The shortest version:

collect telemetry -> build a pruning plan -> apply the plan

This repo ports the pruning side of Cerebras REAP to local MLX workflows. It is built for people who want to calibrate on real data, inspect the telemetry, and physically write a smaller MLX checkpoint.

upstream links

The submodule is there so you can diff local MLX work against the upstream research implementation without leaving the repo.

what it does today

  • Collects per-expert telemetry from an MLX MoE model.
  • Builds a pruning plan with REAP or simpler scoring rules.
  • Applies that plan to an MLX checkpoint.
  • Compares two telemetry files under the same prune config with an exact parity report.
  • Supports prompt calibration, Hugging Face datasets, and local dataset files.
  • Supports lower-memory collection modes, token chunking, sample mini-batching, packing, and chat-style calibration rows.

what it does not do yet

  • It does not stream checkpoint writeback layer-by-layer during apply.
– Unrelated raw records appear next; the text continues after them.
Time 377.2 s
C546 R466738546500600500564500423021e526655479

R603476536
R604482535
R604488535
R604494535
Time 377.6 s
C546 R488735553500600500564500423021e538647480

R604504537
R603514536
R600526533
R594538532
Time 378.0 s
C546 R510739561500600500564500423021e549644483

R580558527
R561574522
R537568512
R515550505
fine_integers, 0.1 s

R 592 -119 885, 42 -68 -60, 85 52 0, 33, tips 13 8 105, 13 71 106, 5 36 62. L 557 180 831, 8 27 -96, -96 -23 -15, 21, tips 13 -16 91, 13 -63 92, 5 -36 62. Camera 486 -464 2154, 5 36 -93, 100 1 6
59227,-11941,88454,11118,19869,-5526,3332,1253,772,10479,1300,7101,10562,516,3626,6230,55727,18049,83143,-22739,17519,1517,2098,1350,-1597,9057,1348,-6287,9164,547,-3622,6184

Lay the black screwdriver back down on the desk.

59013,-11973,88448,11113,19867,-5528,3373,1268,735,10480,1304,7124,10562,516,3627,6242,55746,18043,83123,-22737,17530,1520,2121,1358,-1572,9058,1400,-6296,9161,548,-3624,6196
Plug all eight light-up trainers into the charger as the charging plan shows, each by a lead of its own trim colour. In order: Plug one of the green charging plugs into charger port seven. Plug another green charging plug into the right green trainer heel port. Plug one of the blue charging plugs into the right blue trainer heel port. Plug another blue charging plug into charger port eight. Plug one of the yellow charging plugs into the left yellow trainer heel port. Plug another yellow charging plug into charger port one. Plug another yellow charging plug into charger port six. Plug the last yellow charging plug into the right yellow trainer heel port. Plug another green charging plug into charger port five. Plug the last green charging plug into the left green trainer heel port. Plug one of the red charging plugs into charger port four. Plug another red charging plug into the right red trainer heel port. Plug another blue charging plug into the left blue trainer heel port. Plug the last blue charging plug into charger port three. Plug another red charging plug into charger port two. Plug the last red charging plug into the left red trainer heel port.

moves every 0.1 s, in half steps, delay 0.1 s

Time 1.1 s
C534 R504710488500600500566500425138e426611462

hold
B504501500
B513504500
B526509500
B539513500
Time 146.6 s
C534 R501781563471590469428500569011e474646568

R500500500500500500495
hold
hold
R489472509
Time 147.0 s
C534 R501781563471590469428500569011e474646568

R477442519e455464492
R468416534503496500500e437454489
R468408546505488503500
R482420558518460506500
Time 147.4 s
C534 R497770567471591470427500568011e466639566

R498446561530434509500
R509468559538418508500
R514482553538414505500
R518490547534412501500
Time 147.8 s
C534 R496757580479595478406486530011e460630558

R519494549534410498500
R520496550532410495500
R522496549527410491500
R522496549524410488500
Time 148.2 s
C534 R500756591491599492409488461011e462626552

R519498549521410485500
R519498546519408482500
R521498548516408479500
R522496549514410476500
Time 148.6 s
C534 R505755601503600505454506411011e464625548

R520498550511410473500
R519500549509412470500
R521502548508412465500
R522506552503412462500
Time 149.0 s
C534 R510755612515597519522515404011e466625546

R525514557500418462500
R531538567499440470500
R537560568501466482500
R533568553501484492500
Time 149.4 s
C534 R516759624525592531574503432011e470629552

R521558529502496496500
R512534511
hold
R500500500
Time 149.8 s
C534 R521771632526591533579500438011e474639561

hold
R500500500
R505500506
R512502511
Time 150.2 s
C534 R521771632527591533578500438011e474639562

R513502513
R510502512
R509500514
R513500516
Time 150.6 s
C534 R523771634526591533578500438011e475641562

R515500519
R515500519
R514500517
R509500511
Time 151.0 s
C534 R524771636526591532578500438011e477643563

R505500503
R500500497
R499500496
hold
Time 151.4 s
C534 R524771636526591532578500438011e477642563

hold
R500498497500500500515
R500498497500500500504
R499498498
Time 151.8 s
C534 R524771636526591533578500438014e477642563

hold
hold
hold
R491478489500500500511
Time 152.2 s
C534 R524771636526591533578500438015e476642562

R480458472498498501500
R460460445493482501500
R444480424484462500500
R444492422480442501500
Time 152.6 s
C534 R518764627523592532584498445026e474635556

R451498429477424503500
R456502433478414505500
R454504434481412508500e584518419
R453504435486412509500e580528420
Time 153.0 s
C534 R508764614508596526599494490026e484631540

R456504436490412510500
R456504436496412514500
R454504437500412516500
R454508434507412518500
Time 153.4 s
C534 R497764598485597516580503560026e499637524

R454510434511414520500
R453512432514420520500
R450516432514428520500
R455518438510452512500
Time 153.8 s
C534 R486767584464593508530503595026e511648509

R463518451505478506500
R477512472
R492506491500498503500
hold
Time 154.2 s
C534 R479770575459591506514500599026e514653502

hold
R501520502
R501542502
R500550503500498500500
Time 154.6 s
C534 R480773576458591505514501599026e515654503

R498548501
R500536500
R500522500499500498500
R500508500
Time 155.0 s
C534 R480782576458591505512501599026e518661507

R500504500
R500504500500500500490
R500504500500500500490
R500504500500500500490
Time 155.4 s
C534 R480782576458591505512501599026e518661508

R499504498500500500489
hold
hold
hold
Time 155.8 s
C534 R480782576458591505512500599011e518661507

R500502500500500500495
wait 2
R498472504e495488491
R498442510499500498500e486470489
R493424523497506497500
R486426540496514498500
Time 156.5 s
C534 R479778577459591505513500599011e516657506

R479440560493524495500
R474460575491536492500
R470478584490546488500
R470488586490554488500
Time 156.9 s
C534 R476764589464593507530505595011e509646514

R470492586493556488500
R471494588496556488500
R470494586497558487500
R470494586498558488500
Collection can run in lower-memory modes, but apply still loads the model normally.
  • It does not ship a full benchmark harness in the repo. You still need to run before/after evals yourself.

quick start

Requirements:

  • Apple Silicon Mac
  • Node 20+
  • pnpm
  • Python 3.11+
  • mlx and mlx_lm

Install and build:

pnpm install
pnpm build

1) collect telemetry from a JSONL dataset

node dist/cli/index.js collect \
  --model ./models/qwen1.5-moe-a2.7b-chat-4bit \
  --output ./tmp \
  --dataset-file ./calibration/tinystories.jsonl \
  --dataset-format jsonl \
  --dataset-text-field text \
  --max-samples 1024 \
  --min-samples 512 \
  --max-tokens 512 \
  --sample-batch-size 8 \
  --pack-samples \
  --collect-mode reload_per_layer \
  --batch-size 128 \
  --lazy-load

2) build a pruning plan

node dist/cli/index.js run \
  --model ./tmp/telemetry-*.json \
  --output ./tmp/plan \
  --ratio 0.5 \
  --min-experts 1 \
  --no-legacy

3) apply pruning

node dist/cli/index.js apply \
  --model ./models/qwen1.5-moe-a2.7b-chat-4bit \
  --plan ./tmp/plan/pruning-plan.json \
  --output ./tmp/pruned-model

Use --dry-run on apply if you want to validate the plan before writing a new checkpoint.

command overview

  • collect: run prompt or dataset calibration and write telemetry JSON.
  • run: score experts from telemetry and write pruning-plan.json.
  • parity: run the same prune config against two telemetry files and diff the exact prune set.
  • full: run collect -> run -> apply in one command.
  • apply: remove pruned experts from the MLX checkpoint.
  • observe: summarize an observation log.
  • init: generate synthetic telemetry for local testing.

how calibration works

You can calibrate with exactly one input source per run:

  • --prompt <text>
  • --dataset <huggingface-name>
  • --dataset-file <path>

Local dataset files support:

  • json
  • jsonl
  • csv
  • parquet
  • plain text

Useful controls:

  • --max-samples <n> limits how many rows are processed.
  • --min-samples <n> fails the run if too many rows were unusable.
  • --max-tokens <n> limits how much of each sample is processed.
  • --dataset-text-field <field.path> selects a text field.
  • --dataset-messages-field <field.path> renders chat-style rows through the tokenizer chat template when available.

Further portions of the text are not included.